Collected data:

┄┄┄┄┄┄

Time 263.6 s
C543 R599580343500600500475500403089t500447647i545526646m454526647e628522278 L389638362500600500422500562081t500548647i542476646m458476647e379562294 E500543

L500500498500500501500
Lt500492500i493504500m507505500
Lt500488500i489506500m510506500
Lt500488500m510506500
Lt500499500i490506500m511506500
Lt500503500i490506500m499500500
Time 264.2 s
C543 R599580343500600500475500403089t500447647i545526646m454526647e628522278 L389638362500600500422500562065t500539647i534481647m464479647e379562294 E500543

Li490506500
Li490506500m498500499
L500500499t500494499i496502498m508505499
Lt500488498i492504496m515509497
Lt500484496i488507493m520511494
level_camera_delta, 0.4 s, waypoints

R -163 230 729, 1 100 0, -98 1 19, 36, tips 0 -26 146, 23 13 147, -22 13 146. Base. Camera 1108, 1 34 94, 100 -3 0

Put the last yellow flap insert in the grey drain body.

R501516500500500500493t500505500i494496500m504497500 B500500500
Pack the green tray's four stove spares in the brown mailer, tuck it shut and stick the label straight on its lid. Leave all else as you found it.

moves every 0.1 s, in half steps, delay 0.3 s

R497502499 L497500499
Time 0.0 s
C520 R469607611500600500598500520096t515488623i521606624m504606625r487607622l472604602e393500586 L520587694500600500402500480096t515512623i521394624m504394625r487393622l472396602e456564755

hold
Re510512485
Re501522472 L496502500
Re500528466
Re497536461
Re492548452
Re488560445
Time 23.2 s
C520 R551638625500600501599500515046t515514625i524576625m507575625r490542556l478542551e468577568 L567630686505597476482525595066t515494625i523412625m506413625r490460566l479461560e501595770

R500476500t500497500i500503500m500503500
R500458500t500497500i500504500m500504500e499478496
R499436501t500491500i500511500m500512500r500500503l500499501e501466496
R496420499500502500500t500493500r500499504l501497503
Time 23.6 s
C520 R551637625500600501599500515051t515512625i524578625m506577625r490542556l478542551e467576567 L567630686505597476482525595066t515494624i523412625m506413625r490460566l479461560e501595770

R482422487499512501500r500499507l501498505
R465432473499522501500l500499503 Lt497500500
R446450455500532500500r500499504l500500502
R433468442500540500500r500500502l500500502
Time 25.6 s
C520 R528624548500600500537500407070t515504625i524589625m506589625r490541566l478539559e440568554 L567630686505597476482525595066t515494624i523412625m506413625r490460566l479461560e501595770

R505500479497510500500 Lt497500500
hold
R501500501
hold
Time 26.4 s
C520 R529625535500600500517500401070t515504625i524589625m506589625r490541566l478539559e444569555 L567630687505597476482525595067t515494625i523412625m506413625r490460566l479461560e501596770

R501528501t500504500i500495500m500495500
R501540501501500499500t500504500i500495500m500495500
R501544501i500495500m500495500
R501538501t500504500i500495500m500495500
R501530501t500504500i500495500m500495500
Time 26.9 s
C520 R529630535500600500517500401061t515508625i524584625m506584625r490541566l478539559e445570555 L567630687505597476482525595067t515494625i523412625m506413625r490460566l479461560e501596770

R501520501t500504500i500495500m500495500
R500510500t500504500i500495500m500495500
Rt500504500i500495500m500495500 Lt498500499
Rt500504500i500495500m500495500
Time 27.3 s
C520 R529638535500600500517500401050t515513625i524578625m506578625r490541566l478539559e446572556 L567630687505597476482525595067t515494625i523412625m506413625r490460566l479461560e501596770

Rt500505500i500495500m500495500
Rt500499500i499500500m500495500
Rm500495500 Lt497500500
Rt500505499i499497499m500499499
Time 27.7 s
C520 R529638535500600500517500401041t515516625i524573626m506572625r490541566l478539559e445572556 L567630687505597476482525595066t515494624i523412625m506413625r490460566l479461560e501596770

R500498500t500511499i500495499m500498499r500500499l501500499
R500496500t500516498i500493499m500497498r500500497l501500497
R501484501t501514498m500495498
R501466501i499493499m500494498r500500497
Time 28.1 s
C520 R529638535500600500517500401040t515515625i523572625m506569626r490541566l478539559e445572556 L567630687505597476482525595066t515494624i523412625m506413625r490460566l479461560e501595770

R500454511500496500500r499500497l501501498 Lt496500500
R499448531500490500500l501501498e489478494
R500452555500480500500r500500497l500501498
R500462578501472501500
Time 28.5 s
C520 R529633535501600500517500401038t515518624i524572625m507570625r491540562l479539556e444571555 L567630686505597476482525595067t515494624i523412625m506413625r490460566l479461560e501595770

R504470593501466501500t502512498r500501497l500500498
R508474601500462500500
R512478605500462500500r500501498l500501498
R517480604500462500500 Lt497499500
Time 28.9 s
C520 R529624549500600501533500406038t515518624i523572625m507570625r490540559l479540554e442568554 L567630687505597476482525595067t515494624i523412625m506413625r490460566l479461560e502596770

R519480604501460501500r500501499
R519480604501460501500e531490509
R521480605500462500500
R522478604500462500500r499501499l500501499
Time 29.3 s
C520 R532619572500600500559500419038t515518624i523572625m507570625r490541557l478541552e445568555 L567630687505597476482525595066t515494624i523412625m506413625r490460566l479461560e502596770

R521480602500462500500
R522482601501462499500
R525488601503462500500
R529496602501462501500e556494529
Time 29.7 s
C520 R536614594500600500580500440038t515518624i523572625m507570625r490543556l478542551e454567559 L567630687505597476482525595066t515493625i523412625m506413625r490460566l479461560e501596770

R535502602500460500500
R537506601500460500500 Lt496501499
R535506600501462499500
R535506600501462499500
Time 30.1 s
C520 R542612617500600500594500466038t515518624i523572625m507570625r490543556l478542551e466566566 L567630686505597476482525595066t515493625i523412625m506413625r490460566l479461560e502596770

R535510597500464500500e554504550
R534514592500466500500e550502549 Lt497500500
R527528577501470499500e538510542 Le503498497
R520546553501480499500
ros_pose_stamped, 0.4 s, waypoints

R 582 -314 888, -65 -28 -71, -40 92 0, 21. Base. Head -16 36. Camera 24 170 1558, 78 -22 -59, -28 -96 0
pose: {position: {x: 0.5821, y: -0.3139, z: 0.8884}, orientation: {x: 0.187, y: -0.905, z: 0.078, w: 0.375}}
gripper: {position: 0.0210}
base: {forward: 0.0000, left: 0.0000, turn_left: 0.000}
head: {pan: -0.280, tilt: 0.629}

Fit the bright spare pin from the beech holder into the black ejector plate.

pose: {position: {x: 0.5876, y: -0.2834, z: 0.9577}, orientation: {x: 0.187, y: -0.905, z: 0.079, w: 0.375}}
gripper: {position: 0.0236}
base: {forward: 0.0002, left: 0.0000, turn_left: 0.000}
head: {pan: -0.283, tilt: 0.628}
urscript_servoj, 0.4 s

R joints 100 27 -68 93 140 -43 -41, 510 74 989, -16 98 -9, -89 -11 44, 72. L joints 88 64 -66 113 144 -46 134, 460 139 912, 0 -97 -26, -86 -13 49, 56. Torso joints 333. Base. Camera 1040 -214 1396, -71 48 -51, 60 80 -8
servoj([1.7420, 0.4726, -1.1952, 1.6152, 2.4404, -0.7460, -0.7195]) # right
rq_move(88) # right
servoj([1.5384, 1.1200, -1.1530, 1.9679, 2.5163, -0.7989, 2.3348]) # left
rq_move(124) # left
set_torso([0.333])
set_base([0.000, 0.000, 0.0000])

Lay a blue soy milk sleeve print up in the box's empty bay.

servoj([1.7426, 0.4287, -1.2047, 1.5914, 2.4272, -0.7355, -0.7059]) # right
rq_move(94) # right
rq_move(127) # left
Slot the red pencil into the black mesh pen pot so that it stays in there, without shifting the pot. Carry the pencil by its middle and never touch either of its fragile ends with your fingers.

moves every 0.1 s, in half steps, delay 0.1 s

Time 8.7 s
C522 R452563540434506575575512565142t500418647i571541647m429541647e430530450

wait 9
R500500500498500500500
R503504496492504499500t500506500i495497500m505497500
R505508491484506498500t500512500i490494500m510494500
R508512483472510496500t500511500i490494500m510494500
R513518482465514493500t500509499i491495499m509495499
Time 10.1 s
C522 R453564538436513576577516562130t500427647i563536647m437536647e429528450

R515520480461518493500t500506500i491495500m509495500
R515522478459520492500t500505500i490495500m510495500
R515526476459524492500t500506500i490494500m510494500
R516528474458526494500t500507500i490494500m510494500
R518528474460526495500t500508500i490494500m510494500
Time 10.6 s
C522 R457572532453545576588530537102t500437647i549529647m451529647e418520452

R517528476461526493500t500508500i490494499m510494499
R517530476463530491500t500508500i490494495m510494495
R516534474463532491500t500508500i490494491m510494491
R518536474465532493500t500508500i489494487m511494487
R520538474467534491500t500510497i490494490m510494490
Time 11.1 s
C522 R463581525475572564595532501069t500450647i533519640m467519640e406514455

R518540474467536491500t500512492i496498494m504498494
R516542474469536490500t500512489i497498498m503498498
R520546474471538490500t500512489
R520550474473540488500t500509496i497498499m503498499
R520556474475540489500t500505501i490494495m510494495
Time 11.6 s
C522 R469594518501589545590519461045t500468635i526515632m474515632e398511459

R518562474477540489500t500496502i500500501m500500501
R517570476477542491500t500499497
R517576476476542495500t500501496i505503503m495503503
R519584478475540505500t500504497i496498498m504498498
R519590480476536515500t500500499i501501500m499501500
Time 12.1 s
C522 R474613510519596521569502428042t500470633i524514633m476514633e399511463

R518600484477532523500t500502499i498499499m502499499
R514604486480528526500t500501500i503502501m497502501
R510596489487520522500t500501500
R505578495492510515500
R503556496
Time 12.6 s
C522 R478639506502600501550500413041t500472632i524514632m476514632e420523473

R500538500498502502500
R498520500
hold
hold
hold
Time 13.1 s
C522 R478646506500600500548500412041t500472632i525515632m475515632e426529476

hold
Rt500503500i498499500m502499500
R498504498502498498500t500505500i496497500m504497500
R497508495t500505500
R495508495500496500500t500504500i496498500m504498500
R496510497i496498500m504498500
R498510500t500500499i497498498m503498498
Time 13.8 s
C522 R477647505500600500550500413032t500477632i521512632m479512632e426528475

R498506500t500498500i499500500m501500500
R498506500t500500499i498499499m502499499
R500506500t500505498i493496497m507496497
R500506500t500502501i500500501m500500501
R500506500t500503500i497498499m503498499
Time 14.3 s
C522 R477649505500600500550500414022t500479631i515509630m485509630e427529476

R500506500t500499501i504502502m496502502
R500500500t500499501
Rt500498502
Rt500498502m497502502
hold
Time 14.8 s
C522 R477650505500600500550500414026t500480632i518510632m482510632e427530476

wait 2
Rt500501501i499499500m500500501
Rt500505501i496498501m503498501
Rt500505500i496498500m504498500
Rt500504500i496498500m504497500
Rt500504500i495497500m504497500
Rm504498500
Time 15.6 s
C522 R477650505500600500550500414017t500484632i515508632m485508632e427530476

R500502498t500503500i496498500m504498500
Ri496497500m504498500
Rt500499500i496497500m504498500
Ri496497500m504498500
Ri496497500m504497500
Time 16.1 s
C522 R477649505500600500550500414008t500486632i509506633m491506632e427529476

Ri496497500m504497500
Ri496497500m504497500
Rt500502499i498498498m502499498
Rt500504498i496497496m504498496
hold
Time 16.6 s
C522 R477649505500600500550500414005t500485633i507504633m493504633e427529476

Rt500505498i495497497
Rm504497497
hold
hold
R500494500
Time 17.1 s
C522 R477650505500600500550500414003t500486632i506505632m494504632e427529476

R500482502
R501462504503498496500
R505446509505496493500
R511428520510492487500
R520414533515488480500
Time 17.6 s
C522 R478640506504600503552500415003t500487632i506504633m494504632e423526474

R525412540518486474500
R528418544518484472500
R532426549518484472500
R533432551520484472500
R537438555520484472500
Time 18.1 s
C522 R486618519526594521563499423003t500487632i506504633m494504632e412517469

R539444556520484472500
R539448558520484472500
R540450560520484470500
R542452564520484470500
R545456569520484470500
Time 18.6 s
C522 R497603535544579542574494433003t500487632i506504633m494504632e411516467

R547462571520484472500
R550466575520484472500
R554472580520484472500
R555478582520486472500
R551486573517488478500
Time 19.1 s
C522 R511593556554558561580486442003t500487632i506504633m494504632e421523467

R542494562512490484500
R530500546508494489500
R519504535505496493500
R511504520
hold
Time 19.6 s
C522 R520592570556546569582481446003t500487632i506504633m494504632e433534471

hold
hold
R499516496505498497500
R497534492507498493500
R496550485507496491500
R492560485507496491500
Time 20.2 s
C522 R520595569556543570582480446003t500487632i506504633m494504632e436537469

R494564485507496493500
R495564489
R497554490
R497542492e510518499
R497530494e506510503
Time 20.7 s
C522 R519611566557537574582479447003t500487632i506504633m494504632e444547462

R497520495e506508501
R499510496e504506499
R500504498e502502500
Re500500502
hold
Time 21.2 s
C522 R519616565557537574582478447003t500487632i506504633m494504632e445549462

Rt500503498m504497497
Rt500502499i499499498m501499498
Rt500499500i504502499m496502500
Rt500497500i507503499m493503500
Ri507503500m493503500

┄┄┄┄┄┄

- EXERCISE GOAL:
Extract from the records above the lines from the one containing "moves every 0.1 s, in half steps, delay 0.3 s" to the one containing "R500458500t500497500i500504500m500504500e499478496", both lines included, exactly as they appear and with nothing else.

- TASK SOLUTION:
moves every 0.1 s, in half steps, delay 0.3 s

R497502499 L497500499
Time 0.0 s
C520 R469607611500600500598500520096t515488623i521606624m504606625r487607622l472604602e393500586 L520587694500600500402500480096t515512623i521394624m504394625r487393622l472396602e456564755

hold
Re510512485
Re501522472 L496502500
Re500528466
Re497536461
Re492548452
Re488560445
Time 23.2 s
C520 R551638625500600501599500515046t515514625i524576625m507575625r490542556l478542551e468577568 L567630686505597476482525595066t515494625i523412625m506413625r490460566l479461560e501595770

R500476500t500497500i500503500m500503500
R500458500t500497500i500504500m500504500e499478496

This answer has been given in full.